Facebook 喜欢点播元内容抓取器
你们曾经见过 FB 会在您将其粘贴到链接字段后立即抓取您在 facebook 上发布的链接(状态、消息等),并显示各种元数据、图像缩略图、页面链接或页面中的各种图像。来自视频相关链接(如 YouTube)的视频缩略图。
有什么想法可以复制这个函数吗?我正在考虑几个 gearman 工作人员,甚至更好的只是 javascript,它执行 xhr 请求并根据正则表达式或类似的东西解析内容......有什么想法吗?有链接吗?是否有人已经尝试做同样的事情并将其包装在一个很好的课程中?任何事物? :)
谢谢!
you guys ever saw that FB scrapes the link you post on facebook (status, message etc.) live right after you paste it in the link field and displays various metadata, a thumb of the image, various images from the a page link or a video thumb from a video related link (like youtube).

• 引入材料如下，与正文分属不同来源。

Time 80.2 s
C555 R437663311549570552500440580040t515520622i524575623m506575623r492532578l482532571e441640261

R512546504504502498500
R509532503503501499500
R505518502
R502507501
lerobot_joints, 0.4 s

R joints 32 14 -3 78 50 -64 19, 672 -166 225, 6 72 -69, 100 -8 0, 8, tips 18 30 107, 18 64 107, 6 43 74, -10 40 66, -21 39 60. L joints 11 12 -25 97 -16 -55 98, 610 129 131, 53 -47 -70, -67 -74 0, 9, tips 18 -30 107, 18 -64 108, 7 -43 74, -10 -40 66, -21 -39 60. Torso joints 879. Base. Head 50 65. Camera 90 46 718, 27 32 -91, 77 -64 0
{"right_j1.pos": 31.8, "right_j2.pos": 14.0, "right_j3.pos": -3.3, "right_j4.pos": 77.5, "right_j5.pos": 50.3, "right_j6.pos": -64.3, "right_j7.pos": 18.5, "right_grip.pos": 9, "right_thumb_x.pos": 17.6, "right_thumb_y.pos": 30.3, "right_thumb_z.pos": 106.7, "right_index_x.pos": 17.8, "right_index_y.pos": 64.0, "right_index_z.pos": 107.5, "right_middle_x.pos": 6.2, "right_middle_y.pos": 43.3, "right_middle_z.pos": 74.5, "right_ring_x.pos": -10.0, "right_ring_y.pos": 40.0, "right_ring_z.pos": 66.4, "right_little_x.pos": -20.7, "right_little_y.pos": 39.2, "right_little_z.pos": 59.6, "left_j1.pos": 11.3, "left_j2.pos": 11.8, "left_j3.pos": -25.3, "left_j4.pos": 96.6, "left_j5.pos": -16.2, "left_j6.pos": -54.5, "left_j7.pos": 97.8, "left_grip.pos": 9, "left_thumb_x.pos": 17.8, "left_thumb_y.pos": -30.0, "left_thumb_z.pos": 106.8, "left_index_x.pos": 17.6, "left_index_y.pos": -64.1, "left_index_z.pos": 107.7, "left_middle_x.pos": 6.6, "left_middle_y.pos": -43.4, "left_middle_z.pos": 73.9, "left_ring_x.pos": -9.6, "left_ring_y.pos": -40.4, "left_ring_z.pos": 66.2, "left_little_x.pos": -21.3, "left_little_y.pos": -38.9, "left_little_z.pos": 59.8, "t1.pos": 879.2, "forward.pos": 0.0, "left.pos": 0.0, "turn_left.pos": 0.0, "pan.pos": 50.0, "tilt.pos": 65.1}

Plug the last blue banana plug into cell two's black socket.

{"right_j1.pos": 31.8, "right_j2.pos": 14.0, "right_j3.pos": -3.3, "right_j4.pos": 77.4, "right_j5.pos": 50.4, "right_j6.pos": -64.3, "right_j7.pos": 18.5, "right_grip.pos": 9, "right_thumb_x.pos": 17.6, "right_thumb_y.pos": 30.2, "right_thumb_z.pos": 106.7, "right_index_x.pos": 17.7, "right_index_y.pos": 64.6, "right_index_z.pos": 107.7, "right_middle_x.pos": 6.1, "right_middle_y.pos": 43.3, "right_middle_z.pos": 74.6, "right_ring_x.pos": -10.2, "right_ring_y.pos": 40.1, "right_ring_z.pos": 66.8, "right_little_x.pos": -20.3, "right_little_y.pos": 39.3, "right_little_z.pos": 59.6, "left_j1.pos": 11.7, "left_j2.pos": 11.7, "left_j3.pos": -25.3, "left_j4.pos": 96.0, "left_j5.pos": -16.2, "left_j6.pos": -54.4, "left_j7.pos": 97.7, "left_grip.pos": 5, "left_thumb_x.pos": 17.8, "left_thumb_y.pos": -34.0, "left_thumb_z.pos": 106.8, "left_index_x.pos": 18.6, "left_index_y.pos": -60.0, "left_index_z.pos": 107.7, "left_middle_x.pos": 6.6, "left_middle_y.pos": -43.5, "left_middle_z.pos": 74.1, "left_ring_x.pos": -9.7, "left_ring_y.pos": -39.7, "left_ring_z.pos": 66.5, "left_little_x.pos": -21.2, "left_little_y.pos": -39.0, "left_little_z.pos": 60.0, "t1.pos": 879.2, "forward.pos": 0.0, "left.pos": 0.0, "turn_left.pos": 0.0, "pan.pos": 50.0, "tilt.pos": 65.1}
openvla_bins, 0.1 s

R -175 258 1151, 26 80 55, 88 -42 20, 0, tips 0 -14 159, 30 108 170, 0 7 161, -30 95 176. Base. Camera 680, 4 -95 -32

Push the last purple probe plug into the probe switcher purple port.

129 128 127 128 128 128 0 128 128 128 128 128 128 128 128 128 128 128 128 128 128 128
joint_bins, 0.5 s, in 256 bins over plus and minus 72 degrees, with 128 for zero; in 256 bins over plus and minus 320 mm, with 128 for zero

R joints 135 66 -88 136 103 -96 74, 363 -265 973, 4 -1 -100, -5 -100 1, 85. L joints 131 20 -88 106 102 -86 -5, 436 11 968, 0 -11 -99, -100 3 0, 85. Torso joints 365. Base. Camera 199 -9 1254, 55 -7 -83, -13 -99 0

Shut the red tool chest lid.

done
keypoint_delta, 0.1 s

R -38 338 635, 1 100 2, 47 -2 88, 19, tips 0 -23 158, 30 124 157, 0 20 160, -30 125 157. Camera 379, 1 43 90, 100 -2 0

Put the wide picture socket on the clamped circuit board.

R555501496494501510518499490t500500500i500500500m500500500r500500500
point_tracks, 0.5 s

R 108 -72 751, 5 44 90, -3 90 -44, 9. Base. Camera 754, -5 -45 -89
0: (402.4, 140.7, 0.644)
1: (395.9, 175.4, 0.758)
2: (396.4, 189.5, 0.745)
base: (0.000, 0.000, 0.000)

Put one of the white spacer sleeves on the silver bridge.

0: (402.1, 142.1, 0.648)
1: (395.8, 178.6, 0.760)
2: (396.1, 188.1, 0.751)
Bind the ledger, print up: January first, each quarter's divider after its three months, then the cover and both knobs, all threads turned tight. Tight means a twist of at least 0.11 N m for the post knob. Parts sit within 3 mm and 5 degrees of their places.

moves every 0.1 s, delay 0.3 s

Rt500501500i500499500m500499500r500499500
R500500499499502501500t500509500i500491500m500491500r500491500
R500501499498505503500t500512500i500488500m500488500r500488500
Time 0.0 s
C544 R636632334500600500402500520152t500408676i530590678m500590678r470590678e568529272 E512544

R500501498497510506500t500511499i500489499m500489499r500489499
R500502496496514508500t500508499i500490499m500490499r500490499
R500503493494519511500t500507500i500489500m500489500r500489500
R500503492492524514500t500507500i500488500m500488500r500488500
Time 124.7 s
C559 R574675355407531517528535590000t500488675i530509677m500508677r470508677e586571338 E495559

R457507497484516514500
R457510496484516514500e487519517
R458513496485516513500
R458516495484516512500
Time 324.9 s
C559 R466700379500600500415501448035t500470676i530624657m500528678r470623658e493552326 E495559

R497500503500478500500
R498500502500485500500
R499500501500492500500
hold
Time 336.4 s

any ideas how one would copy this function? i'm thinking about a couple gearman workers or even better just javascript that does a xhr requests and parses the content based on regex's or something similar... any ideas? any links? did someone already tried to do the same and wrapped it in a nice class? anything? :)
thanks!
如果你对这篇内容有疑问,欢迎到本站社区发帖提问 参与讨论,获取更多帮助,或者扫码二维码加入 Web 技术交流群。
绑定邮箱获取回复消息
由于您还没有绑定你的真实邮箱,如果其他用户或者作者回复了您的评论,将不能在第一时间通知您!
发布评论
评论(3)
Facebook 会查看您粘贴到链接字段中的页面 HTML 中的各种元信息。
title
和description
是两个显而易见的内容,但开发人员也可以使用< /code> 提供首选屏幕截图。我想你可以检查一下这些东西。如果缺少此标签,您始终可以使用网站缩略图生成 服务。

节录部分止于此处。